Computational psychiatry brings quantitative tools to bear on the way mental illness is studied, classified and treated. A common aim across different cultures of computational psychiatry is to provide a set of features that, when inferred over time at the individual level, can predict both symptom outcomes, and the effect of different therapeutic interventions. The underlying assumption is that various behavioral and neurophysiological measures (e.g. choices, reaction times, speech patterns, gaze trajectories, etc.) can be summarized as individual data points in a useful feature space. The hope is that the structure of this space will map onto a diagnostic taxonomy; that process models can bridge the gap between behavior and its biological determinants; and that the dynamics of data points in this space can inform therapeutic interventions.
A question I always come back to when thinking about my own work in this area is, how can a computational approach account for the heterogeneity of biological and environmental factors specific to each individual story and subjective experience? Engaging with this question in a precise way is quite challenging, as it would require a record of a person’s significant past experiences, psychosocial context, subjective interpretation, and so on. Together, these form a personal narrative, and are often key pieces of information in clinical assessments.

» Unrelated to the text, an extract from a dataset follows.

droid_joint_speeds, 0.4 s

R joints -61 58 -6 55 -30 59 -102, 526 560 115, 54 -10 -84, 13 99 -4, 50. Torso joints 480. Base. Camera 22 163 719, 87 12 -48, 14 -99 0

Imagine for example two people who suffer from anxiety and depression. The cognitive and behavioral manifestations might be the same (persistent attention to negative information, avoidant behavior, etc.), rendering these two people indistinguishable in a feature space inferred from behavior and symptoms alone. But the root cause of their symptoms could be very different: one person might struggle with issues surrounding their sense of identity. The other may be overcoming past trauma. Therapy relies on the interaction between patient and therapist to examine and reshape such narratives during treatment.
Computational psychiatry can benefit from developing principled models of how different facets of personal narrative manifest in behavior. Exactly how to do this is a fundamentally interdisciplinary and collaborative research endeavor that would integrate various data science approaches with different areas within the psychological and clinical sciences.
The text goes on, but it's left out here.